2 minute read
IFFR REVIEW DAILY BIRDLAND
VERDICT: Revolution is coming in this intricate, densely layered vision of the burning of a forest and the girl who harnesses the technology of dissent.
Carmen Gray, January 26, 2023
Advertisement
A fire blazes through the forest and lights up the night sky around El Mansouria, the homestead near Tangier of the wealthy Bechtani clan. It’s not initially clear who set it, but the family suspects that it is the work of Bab Al Sama, an unscrupulous real estate developer intent on turning the land into a profitable construction zone, despite the ecological consequences. Birdland, screening in the Tiger Competition at Rotterdam, is the second feature-length fiction film of Moroccan director Leila Kilani, who more than a decade ago made Sur la Planche (2011), about women in Tangier factories trying to supplement their meagre incomes, and has made a number of documentaries about poverty, state violence and dissidence.

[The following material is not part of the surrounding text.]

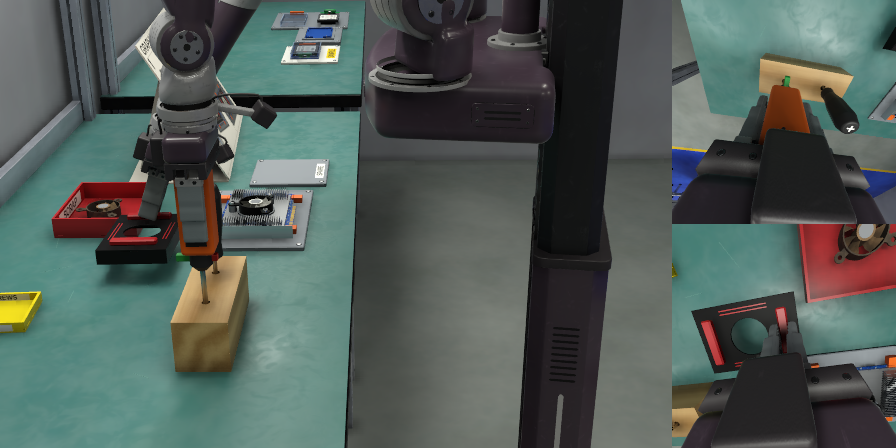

Her latest film is an intricately woven vision of collapse and regeneration that blends the politically trenchant with the poetic and mystical. The spite and intrigue of family dynasty melodrama is a suspenseful hook, and is elevated by a wider cosmic perspective of esoteric connections, significances and signs, and the unstoppable forces of social revolution.
We see this enchanting and cursed world through the spectacled eyes (and the live-streamed footage she shoots on her phone, when it takes over the frame) of the youngest Bechtani, Lina (Ifham Mathet). She is rebellious like her father Anis (Mustafa Shimdat). He has blocked the family’s attempt to sell the estate, resorting to North African “habous” law, according to which he can stipulate his share must be put to good social use through a charitable foundation. He does not want to see the land taken from the slum-dwellers down the hill, or from the birds, who share just as much right to remain there as anyone. The impoverished locals have lived there for forty years, but do not possess ownership papers and the targeting of their very existence for erasure by corporate greed may be the final straw before they rise up.